The mortgage interest deduction subsidizes housing for people who don't need the help
The House tax bill would cap the benefit—a solid idea in a bill that doesn't offer many.
In January, not long after my wife began her first parish ministry job, she and I became home owners. Around early April or so I realized that my days of throwing together our tax return while watching a baseball game are probably over. Along with the complication of following tax rules for clergy, we now have a compelling reason to itemize our deductions: the mortgage interest deduction, also known as the most significant way the federal government subsidizes housing.
In November, House Republicans passed a tax-reform bill. For the most part, it reads like a parody of GOP orthodoxy: deep tax cuts for both corporations and private businesses, a higher income threshold for the top individual rate, full repeal of the estate tax. The bill declines to close an income tax loophole for finance workers or to restrict conservation easements so they stop going to golf course developers. It does muster the resolve to crack down on deductions claimed by such notorious freeloaders as student debtors, people with expensive diseases, and teachers who buy their own pencils. (The parallel Senate bill approved on December 2 avoids some of the House version’s worst outrages, substituting others.)

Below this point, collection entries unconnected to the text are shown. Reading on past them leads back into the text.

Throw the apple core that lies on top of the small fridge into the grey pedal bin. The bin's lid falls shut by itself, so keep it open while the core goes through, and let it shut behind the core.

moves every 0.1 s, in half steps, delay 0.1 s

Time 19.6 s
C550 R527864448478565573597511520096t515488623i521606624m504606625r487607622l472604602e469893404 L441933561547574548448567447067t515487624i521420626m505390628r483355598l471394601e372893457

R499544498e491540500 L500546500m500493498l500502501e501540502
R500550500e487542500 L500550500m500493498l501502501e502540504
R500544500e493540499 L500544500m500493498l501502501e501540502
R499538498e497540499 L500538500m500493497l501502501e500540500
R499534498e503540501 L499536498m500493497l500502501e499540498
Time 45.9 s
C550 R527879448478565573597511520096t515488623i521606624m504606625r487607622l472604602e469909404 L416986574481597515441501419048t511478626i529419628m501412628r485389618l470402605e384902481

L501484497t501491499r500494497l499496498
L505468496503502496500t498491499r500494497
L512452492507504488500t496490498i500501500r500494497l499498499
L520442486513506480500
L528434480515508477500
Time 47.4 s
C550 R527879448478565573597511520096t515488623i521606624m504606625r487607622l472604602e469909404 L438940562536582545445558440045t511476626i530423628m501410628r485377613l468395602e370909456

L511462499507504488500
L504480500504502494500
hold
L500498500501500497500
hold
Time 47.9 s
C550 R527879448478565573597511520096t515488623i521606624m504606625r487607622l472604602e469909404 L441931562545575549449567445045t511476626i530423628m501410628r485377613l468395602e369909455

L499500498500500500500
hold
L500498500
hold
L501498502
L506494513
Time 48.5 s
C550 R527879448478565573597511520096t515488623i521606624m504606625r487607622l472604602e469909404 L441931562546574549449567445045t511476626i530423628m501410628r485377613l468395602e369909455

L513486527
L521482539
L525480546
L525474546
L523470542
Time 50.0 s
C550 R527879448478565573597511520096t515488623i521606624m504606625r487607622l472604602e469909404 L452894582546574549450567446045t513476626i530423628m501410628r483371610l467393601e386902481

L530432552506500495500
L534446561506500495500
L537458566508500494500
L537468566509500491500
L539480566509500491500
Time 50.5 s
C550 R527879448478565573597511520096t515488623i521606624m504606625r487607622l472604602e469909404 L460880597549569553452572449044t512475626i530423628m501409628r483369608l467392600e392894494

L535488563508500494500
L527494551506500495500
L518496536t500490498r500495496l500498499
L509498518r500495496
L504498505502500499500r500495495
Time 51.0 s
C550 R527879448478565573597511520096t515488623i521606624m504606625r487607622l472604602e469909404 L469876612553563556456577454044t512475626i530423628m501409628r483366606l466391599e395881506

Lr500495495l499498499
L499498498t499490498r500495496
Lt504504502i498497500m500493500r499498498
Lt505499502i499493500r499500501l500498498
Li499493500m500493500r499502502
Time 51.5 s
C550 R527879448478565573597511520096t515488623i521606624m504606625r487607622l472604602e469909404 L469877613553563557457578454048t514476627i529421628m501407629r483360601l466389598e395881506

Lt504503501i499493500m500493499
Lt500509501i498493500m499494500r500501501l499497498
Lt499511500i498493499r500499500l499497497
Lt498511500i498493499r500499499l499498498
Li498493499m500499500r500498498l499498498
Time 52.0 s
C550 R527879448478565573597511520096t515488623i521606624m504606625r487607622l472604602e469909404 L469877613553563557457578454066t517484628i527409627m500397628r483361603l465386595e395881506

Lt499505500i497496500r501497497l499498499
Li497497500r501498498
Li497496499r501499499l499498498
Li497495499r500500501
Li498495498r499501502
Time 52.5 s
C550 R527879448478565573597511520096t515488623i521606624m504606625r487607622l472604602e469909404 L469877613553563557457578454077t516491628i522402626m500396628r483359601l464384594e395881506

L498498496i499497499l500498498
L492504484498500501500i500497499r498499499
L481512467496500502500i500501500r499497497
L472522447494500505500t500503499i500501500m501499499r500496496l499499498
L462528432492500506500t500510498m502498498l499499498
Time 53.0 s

Yet this lousy legislation also includes the odd bit of sound public policy. Exhibit A: the House bill would tighten limits on the mortgage interest deduction, lowering the ceiling on eligible home loans from $1 million to $500,000. Here too there’s plenty to criticize about the politics, starting with the fact that houses worth more than a half million dollars tend to be located in liberal districts (i.e., big metro areas). Still, taken on its own, this is a really good idea.